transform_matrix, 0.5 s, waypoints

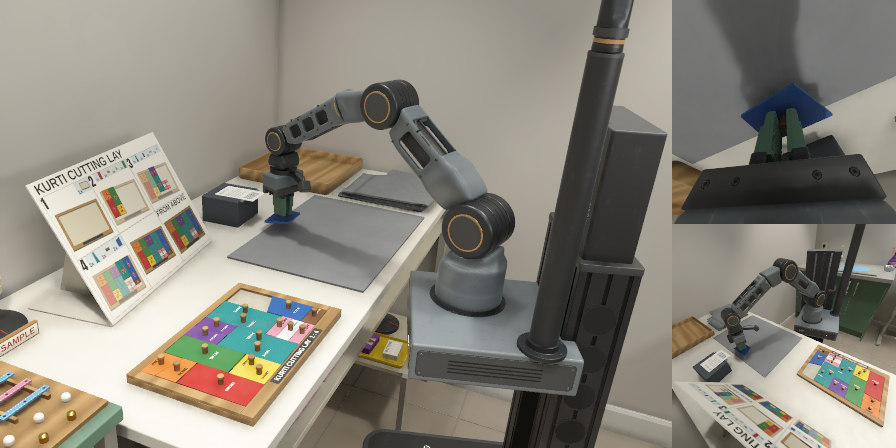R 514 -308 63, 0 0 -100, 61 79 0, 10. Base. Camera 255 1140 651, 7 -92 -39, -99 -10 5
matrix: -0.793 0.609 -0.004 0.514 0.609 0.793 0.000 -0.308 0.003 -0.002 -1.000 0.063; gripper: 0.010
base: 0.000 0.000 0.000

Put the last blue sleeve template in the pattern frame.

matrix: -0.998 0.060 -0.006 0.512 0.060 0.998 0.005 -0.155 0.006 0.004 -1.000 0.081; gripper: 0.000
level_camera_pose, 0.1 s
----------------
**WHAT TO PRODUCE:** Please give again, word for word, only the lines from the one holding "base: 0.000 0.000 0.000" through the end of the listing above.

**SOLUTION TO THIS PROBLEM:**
base: 0.000 0.000 0.000

Put the last blue sleeve template in the pattern frame.

matrix: -0.998 0.060 -0.006 0.512 0.060 0.998 0.005 -0.155 0.006 0.004 -1.000 0.081; gripper: 0.000
level_camera_pose, 0.1 s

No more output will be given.